Thanks for the reply!
How would I find or figure out the offset of the actual data?
From the Strip Offsets tag in the DNG header. Or you can subtract the raw size (width * height * bpp /8) from the file size, since in CHDK the data is always at the end (note this is only valid for CHDK DNGs, not DNG in general.)
Alternately, if you just want raw data without any exif, you could use CHDK raw instead. This is just a framebuffer dump. However, it's in a packed little-endian format that very few programs are likely to understand (In DNG data is always big-endian for bit depths that aren't an integer number of bytes).
FWIW, I was able to open a CHDK DNG using the "file -> import -> image" option in the "fiji" imagej package
http://fiji.sc/Fiji It looks quite distorted, but I don't know how to use ImageJ.
Is there a way to take pictures possibly in a higher bit? Or is that a limitation of our camera?
It's defined by the hardware.
Its just a few pixels in an otherwise correct image. Its just throwing off the results when measuring the section.
This sounds like normal bad pixels. The camera sets the pixels it knows are bad to 0, and "fixes" them when creating the jpeg. When only one bayer elment is bad, these will show up as spots of color. If you use DNG 1.1 on the camera, they will be interpolated over.

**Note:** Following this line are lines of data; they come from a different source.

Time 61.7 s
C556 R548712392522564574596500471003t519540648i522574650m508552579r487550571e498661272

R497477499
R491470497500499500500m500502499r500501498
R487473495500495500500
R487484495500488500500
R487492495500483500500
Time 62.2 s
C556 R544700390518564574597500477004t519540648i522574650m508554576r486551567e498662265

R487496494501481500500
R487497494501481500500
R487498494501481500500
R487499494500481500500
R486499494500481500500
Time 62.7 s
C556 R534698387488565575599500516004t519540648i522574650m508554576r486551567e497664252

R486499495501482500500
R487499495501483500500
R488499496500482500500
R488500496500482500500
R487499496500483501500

If you use DNG 1.3, your DNG processing software is supposed to take care of them, but most programs don't support this feature, so you see unfixed badpixels instead.

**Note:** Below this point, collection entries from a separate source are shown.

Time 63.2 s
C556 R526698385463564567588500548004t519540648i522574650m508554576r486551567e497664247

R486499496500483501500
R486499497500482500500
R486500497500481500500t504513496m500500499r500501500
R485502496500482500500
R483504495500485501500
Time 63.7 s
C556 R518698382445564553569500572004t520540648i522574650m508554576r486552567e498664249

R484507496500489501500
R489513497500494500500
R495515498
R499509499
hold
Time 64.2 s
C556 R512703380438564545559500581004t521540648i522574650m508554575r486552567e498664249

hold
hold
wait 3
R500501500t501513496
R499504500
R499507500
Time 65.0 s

If you are doing some scientific work, you might want to just ignore these pixels values instead.
You will probably also see some hot pixels, especially if you are using long exposures.
Do you suggest to upload the files to dropbox to see if they are openable after converting, or what is the purpose of uploading to one of those hosting sites?
I was suggesting you could post a sample that we could look at, because if there's a bug in the CHDK port for your camera, it could output broken DNG files.